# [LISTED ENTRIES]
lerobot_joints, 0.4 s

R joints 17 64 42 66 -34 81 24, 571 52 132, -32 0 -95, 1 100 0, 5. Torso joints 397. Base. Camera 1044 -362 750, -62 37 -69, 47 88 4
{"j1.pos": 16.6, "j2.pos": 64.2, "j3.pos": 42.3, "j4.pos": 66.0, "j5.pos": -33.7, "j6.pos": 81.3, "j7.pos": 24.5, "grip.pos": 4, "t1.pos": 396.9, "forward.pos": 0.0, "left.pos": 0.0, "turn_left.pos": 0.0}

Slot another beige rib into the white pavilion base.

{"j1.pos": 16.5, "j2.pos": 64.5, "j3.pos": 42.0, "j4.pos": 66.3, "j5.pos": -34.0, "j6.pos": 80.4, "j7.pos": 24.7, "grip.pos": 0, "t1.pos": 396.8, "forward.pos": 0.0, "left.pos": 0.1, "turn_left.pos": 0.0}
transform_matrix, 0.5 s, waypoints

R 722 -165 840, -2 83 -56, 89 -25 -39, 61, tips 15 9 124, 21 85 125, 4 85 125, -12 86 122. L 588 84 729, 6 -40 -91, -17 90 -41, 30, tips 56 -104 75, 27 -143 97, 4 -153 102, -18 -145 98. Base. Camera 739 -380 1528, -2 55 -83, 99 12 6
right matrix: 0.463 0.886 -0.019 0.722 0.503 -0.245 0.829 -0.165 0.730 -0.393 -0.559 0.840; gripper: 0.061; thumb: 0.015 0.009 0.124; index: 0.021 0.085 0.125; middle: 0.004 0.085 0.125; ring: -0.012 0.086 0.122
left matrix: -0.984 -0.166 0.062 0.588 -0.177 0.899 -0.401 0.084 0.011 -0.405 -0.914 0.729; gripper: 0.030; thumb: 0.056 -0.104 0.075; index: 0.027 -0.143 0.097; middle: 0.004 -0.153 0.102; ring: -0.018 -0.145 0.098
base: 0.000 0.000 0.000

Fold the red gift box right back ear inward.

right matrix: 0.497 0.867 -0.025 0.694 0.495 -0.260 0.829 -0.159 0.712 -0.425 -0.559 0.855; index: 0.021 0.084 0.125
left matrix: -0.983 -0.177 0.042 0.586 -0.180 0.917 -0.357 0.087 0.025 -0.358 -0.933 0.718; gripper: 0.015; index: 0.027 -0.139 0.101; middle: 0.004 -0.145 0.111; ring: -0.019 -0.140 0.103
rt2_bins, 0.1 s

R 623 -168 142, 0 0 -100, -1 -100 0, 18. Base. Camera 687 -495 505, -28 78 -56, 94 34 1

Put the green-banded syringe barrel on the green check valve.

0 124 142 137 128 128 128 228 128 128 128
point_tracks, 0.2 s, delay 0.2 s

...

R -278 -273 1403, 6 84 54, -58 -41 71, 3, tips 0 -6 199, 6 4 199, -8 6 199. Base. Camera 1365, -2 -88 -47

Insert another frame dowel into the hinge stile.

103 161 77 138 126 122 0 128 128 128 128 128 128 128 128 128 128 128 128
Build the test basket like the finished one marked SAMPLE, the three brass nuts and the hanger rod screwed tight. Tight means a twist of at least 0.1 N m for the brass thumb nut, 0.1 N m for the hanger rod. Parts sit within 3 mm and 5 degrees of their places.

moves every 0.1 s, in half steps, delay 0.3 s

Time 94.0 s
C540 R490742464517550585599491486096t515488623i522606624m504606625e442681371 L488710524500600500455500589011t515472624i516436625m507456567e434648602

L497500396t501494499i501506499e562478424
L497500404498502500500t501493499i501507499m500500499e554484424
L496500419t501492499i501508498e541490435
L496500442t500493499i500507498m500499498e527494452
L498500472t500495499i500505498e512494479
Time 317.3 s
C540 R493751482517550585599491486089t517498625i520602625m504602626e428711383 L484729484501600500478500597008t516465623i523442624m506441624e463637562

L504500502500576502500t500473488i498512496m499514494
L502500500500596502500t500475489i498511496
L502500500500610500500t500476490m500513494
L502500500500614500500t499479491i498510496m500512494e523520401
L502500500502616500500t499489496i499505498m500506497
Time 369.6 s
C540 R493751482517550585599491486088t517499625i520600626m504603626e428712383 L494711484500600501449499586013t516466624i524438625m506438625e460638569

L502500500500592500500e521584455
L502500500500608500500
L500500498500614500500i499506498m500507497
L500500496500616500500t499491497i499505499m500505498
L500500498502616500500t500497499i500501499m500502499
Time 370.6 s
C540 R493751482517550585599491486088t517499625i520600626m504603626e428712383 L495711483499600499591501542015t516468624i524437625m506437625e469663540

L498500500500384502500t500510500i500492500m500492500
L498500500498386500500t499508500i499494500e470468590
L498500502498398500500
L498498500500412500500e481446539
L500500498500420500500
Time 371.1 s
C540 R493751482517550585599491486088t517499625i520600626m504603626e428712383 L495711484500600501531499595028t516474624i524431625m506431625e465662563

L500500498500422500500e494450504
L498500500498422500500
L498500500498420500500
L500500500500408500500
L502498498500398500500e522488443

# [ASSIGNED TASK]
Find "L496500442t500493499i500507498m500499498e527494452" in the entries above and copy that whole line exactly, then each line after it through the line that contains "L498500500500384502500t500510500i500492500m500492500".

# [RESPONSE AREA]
L496500442t500493499i500507498m500499498e527494452
L498500472t500495499i500505498e512494479
Time 317.3 s
C540 R493751482517550585599491486089t517498625i520602625m504602626e428711383 L484729484501600500478500597008t516465623i523442624m506441624e463637562

L504500502500576502500t500473488i498512496m499514494
L502500500500596502500t500475489i498511496
L502500500500610500500t500476490m500513494
L502500500500614500500t499479491i498510496m500512494e523520401
L502500500502616500500t499489496i499505498m500506497
Time 369.6 s
C540 R493751482517550585599491486088t517499625i520600626m504603626e428712383 L494711484500600501449499586013t516466624i524438625m506438625e460638569

L502500500500592500500e521584455
L502500500500608500500
L500500498500614500500i499506498m500507497
L500500496500616500500t499491497i499505499m500505498
L500500498502616500500t500497499i500501499m500502499
Time 370.6 s
C540 R493751482517550585599491486088t517499625i520600626m504603626e428712383 L495711483499600499591501542015t516468624i524437625m506437625e469663540

L498500500500384502500t500510500i500492500m500492500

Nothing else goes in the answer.